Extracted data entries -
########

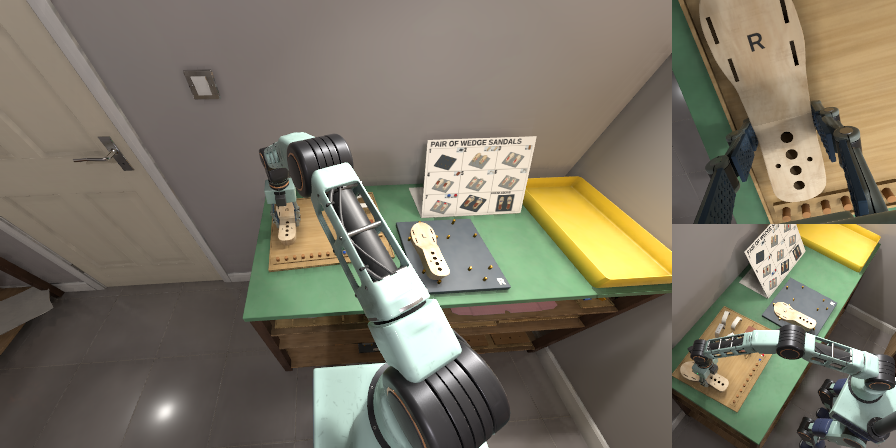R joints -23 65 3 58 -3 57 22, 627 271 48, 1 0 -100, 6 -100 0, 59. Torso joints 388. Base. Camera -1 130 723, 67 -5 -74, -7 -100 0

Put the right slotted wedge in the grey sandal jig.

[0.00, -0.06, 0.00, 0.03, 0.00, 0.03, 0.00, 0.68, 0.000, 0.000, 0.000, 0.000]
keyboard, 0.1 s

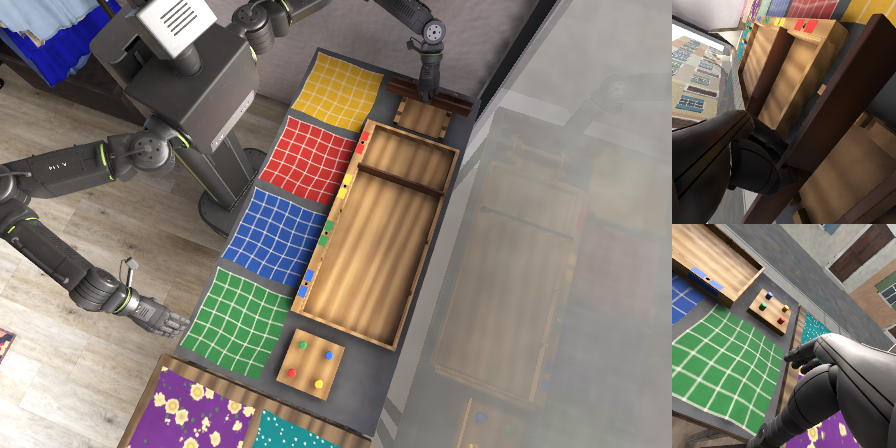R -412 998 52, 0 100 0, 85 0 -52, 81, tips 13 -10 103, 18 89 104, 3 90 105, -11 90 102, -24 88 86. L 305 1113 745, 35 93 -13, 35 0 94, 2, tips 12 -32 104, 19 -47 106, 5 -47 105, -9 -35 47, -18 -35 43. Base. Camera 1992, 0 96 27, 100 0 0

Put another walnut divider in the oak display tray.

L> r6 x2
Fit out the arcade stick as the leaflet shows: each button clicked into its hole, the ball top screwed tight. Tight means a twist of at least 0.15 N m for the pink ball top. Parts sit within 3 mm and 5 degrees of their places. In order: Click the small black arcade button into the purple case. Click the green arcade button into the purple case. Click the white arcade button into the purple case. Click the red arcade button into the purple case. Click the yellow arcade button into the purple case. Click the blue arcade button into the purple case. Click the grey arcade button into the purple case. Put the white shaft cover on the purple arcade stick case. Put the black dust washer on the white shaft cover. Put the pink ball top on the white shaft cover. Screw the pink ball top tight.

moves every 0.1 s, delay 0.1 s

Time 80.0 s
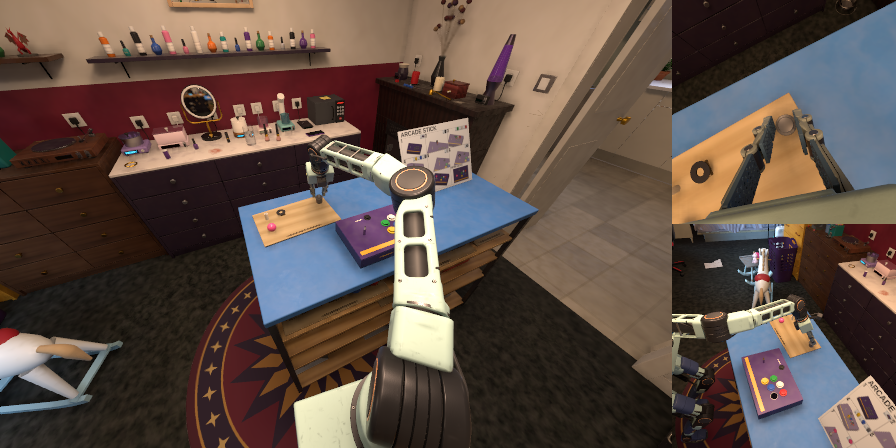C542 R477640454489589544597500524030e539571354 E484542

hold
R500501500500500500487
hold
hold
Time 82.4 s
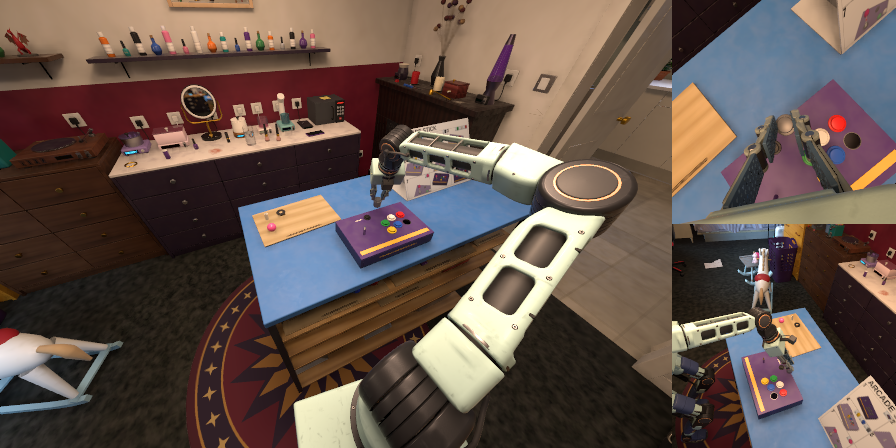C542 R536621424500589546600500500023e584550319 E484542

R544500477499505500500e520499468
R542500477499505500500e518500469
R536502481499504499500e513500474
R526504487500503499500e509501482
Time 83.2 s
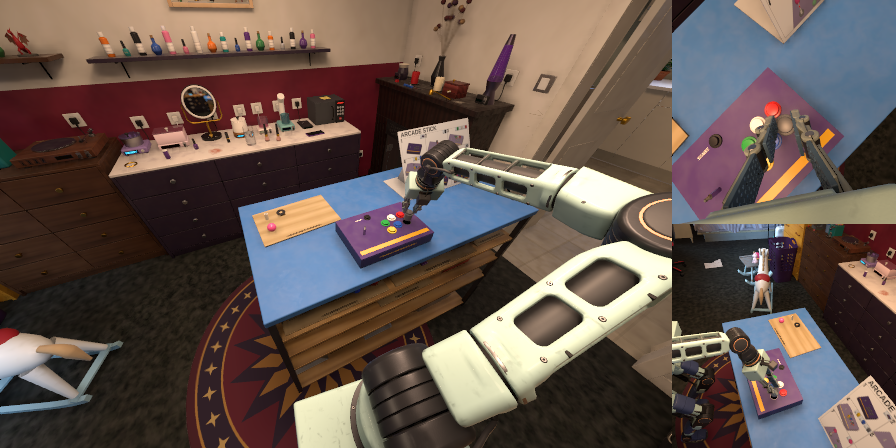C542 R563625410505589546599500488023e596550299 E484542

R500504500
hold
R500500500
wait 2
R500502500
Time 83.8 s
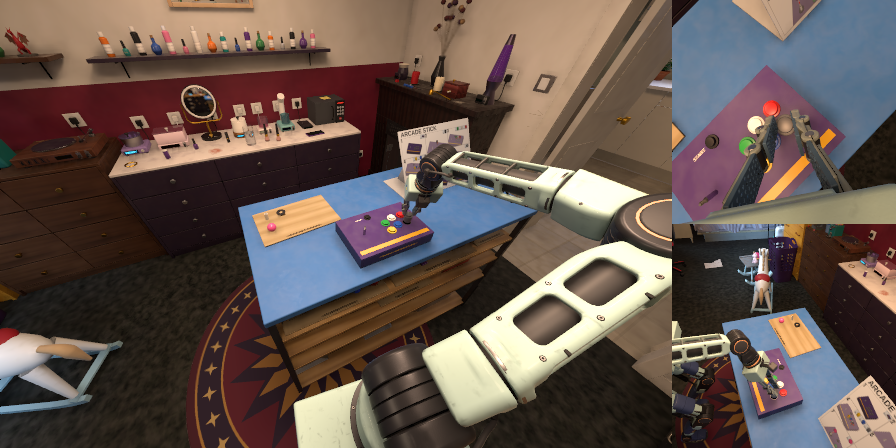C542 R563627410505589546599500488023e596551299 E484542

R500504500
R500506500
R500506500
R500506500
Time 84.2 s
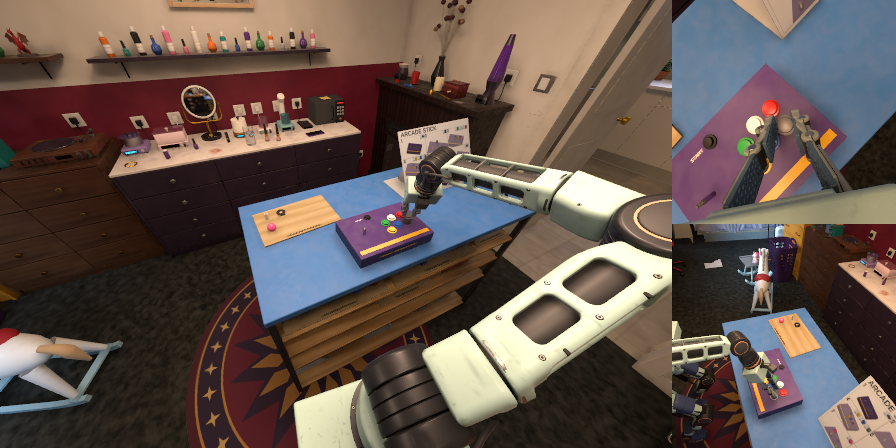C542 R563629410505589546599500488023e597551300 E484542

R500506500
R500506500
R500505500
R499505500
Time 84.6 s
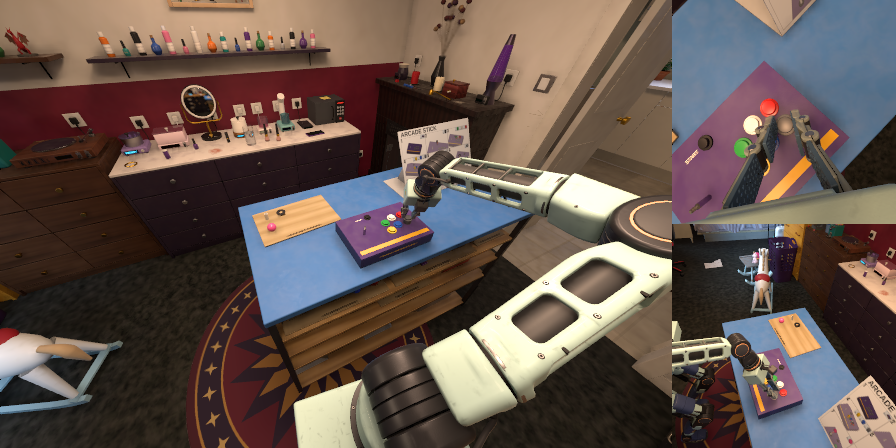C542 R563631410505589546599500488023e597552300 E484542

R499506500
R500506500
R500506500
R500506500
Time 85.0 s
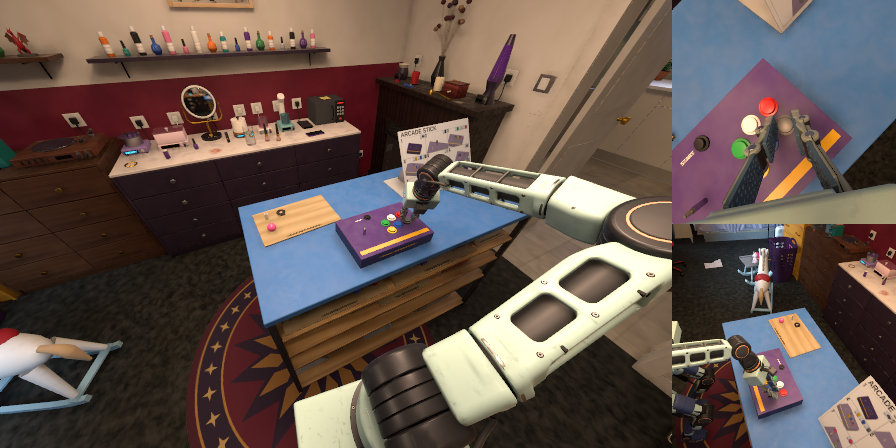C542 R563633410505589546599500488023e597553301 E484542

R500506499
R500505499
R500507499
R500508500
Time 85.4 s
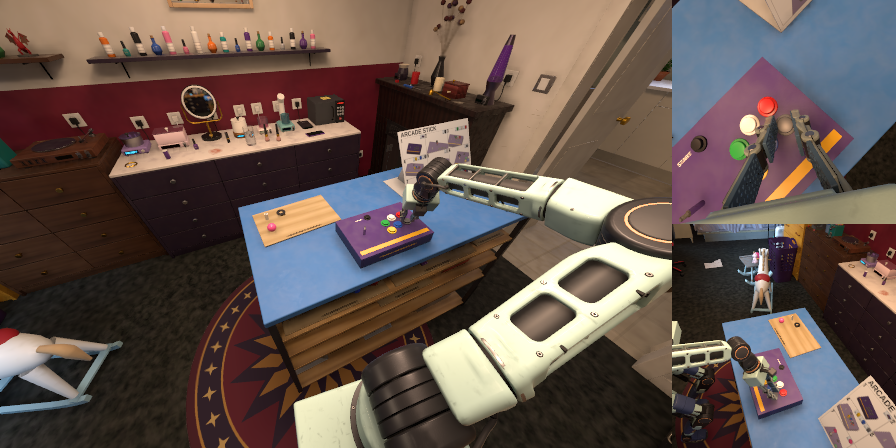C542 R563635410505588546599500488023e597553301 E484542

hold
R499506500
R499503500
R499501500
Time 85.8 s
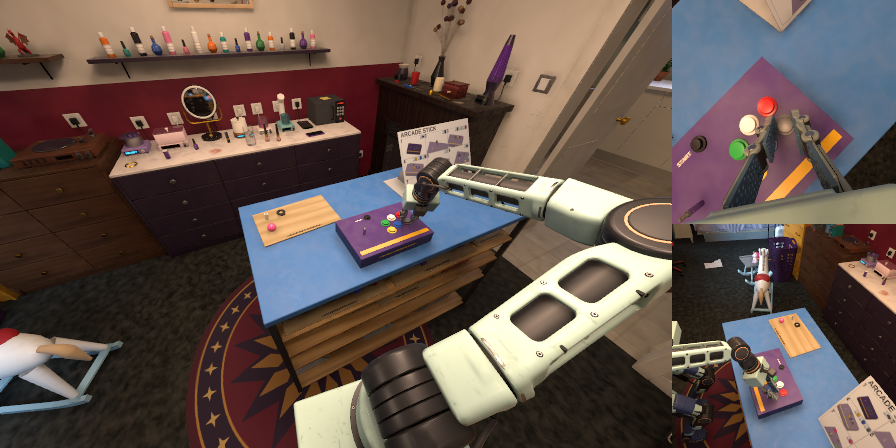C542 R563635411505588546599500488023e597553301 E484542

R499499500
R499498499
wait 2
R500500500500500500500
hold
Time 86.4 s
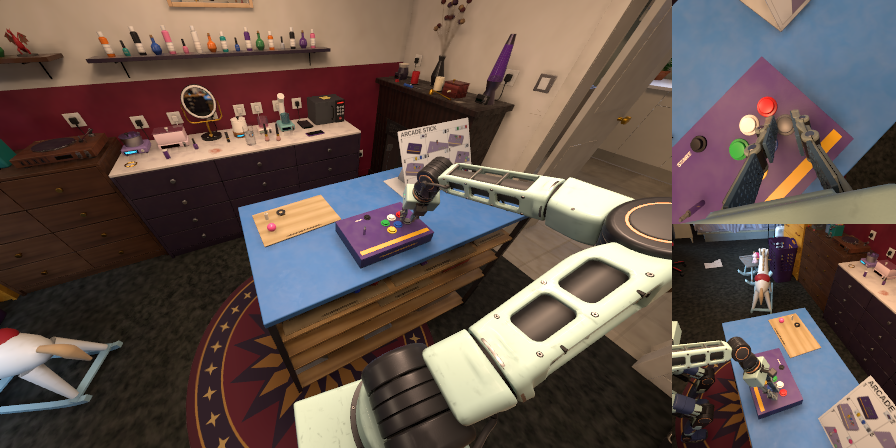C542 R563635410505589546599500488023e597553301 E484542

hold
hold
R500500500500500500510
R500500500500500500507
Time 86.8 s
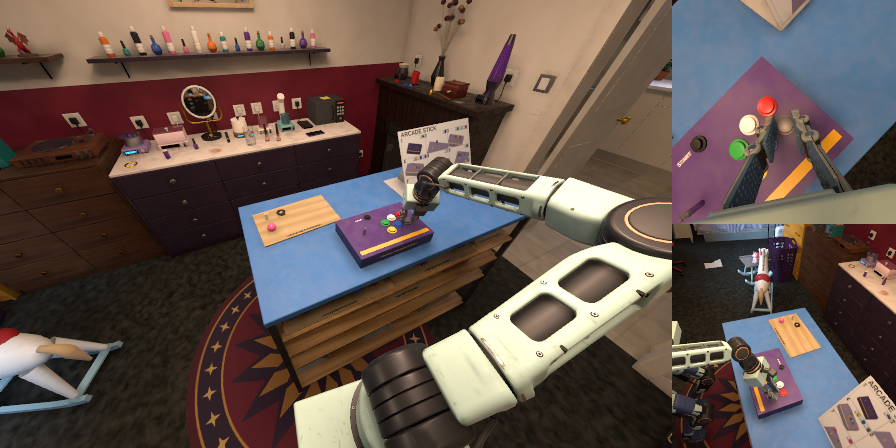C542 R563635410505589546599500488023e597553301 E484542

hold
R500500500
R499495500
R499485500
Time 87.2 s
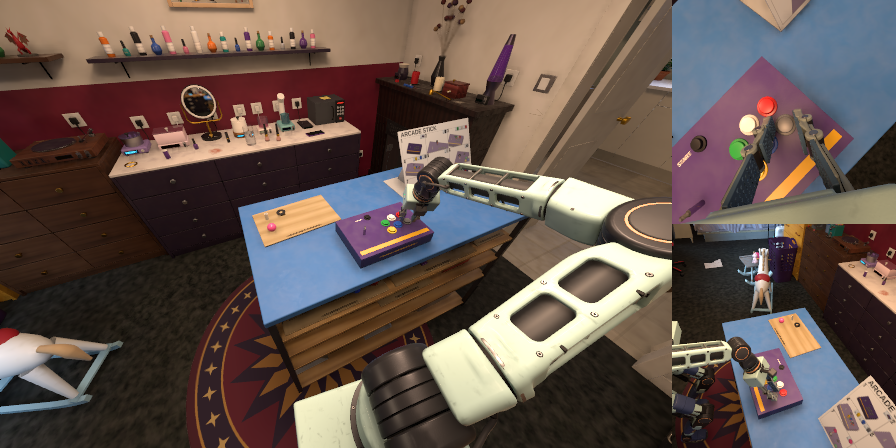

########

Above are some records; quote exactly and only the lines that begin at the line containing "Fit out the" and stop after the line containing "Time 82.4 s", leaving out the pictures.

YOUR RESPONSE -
Fit out the arcade stick as the leaflet shows: each button clicked into its hole, the ball top screwed tight. Tight means a twist of at least 0.15 N m for the pink ball top. Parts sit within 3 mm and 5 degrees of their places. In order: Click the small black arcade button into the purple case. Click the green arcade button into the purple case. Click the white arcade button into the purple case. Click the red arcade button into the purple case. Click the yellow arcade button into the purple case. Click the blue arcade button into the purple case. Click the grey arcade button into the purple case. Put the white shaft cover on the purple arcade stick case. Put the black dust washer on the white shaft cover. Put the pink ball top on the white shaft cover. Screw the pink ball top tight.

moves every 0.1 s, delay 0.1 s

Time 80.0 s
C542 R477640454489589544597500524030e539571354 E484542

hold
R500501500500500500487
hold
hold
Time 82.4 s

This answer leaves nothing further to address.